The US Food and Drug Administration advisory (FDA) committee on Friday (local time) voted unanimously to approve Pfizer booster shots for use in people aged 65-plus and high-risk patients following a prior failed vote to approve third shots for all people aged from 16 and above.
Dr Ofer Levy, a vaccine and infectious disease specialist at Boston Children’s Hospital said, “It’s likely beneficial, in my opinion, for the elderly, and may eventually be indicated for the general population. I just don’t think we’re there yet in terms of the data.”
To discuss boosters the Vaccines and Related Biological Products Advisory Committee met for more than eight hours on Friday and the final vote could be corrected to include health care workers and other workers who face a high risk of exposure.
Before unanimously embracing an alternate plan to give boosters to older Americans, the panel voted 16-2 against distributing the vaccines to Americans 16 and older and those who are vulnerable of suffering from severe illness if they get the virus. That’s previously included people with diabetes, heart disease, obesity and other so-called comorbidities.

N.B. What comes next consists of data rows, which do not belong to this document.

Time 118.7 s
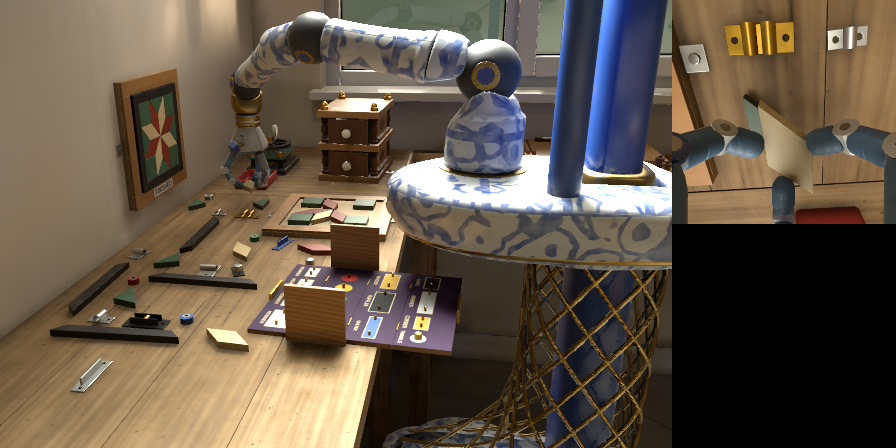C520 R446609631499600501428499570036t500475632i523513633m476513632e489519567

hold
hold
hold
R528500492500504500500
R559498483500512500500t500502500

The earlier question put by Pfizer would have made the booster available to everyone aged between 16 and above.
The committee decided to first hold an up-or-down vote on the question of whether to recommend a third dose of vaccine for everyone 16 and older to show some extraordinary move, because of its reservations around the question of boosters.
Biden administration officials have previously announced a plan to begin administering booster doses to the general population during the week of September 20, pending signoff from the FDA and US Centers for Disease Control.
Some of the advisers and a group of vaccine experts, immunologists, paediatricians, infectious disease specialists and public health experts — have said that the process was rushed because of that target date. For certain immuno-compromised people third doses are already approved for certain immuno-compromised people, but not for the general public.